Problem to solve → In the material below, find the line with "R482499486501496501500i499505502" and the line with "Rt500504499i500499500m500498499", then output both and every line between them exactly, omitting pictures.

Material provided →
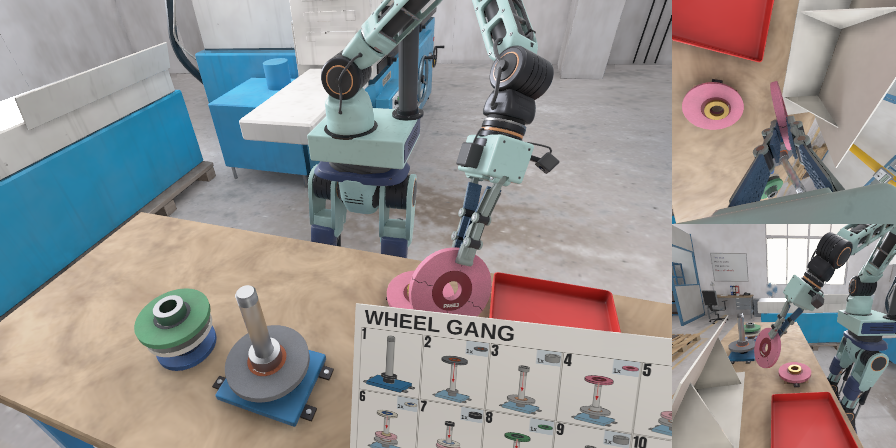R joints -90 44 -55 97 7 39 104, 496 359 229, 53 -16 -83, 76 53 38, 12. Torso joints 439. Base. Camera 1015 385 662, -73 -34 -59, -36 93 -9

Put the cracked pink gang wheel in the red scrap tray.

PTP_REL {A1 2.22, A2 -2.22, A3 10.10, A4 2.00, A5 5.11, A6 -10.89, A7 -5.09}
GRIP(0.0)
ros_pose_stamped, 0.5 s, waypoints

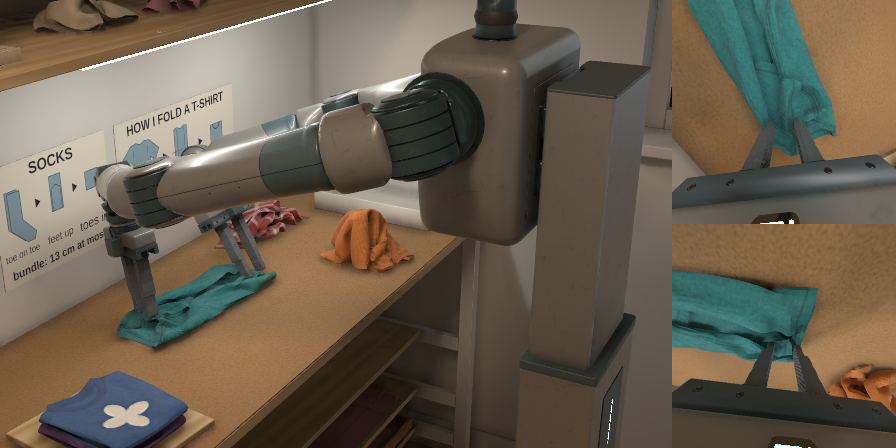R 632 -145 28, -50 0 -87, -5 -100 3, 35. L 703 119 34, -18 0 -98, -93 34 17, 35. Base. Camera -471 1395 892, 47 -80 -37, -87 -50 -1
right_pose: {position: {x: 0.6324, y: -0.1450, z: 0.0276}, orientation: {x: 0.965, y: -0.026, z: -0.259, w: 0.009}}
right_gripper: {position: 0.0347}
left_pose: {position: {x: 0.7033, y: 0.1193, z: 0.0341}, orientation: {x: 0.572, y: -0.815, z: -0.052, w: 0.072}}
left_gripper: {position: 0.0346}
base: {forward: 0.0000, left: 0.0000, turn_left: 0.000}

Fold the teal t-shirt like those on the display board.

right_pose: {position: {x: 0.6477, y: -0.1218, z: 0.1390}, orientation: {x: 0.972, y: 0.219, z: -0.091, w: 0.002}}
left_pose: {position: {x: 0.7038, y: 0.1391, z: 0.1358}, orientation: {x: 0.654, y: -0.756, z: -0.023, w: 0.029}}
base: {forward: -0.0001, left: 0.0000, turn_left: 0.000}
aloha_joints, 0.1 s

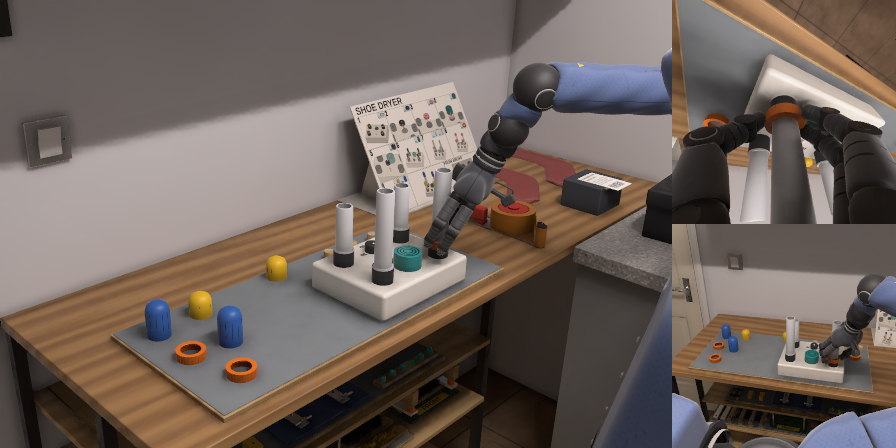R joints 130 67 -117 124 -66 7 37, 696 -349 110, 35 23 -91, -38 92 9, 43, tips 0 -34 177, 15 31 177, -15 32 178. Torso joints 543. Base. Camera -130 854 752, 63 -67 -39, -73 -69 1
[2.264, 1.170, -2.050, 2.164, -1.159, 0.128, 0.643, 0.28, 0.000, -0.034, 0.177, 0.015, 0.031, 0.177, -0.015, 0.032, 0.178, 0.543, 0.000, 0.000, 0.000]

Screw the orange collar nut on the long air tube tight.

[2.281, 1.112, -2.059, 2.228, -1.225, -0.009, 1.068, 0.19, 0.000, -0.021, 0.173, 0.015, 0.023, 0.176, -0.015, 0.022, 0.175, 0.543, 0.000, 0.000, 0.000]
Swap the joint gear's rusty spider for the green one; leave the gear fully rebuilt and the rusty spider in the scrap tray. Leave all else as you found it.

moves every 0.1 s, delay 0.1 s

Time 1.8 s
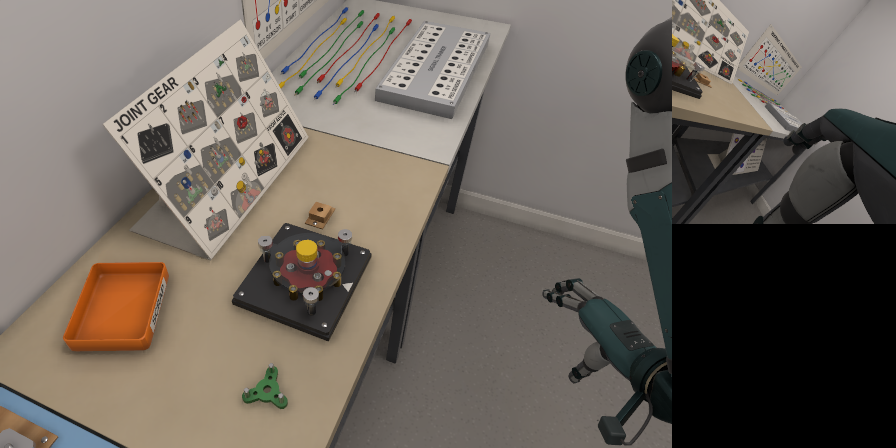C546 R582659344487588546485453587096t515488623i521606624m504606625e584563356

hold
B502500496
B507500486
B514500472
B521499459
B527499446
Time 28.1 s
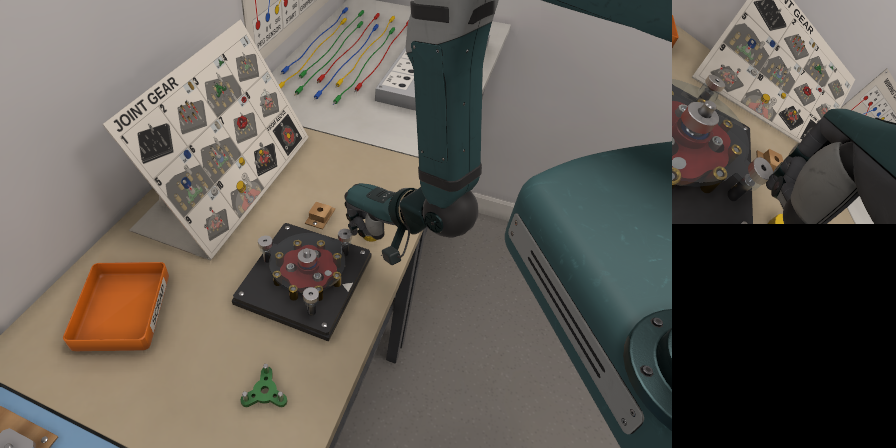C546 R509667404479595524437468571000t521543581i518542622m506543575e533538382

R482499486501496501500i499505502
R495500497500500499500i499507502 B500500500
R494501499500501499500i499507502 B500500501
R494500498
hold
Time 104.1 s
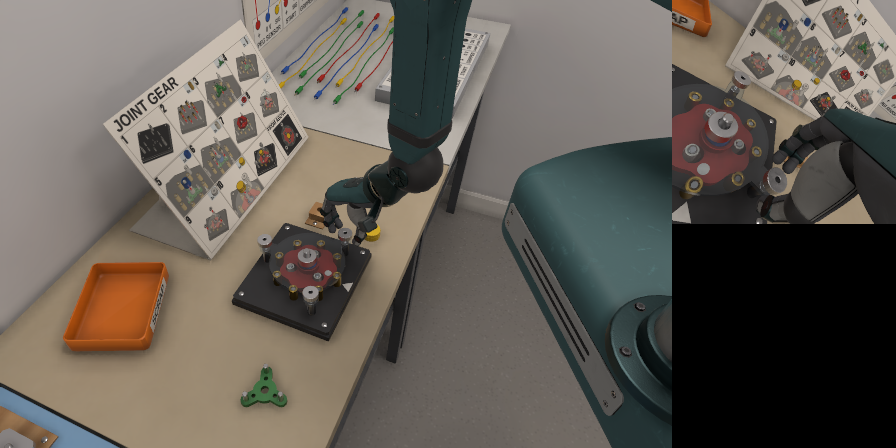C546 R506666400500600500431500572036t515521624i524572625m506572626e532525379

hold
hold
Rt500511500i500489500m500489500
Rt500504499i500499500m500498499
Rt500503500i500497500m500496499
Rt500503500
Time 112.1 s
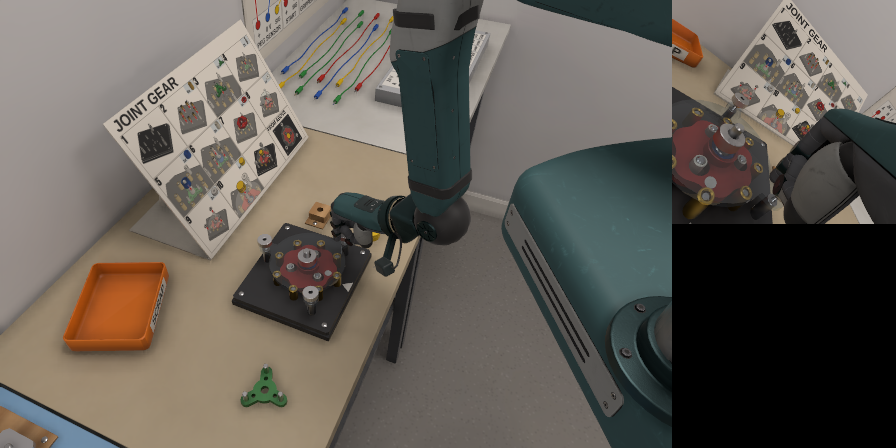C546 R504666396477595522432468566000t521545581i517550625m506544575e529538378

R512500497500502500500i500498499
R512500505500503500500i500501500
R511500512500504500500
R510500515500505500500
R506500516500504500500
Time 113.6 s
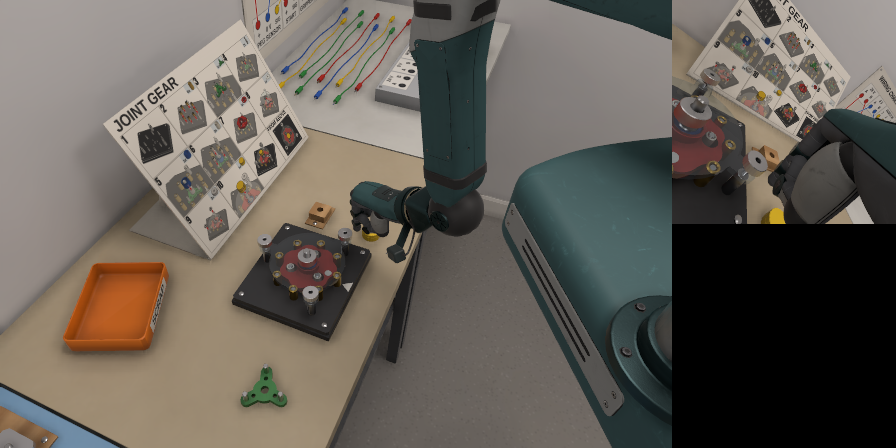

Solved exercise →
R482499486501496501500i499505502
R495500497500500499500i499507502 B500500500
R494501499500501499500i499507502 B500500501
R494500498
hold
Time 104.1 s
C546 R506666400500600500431500572036t515521624i524572625m506572626e532525379

hold
hold
Rt500511500i500489500m500489500
Rt500504499i500499500m500498499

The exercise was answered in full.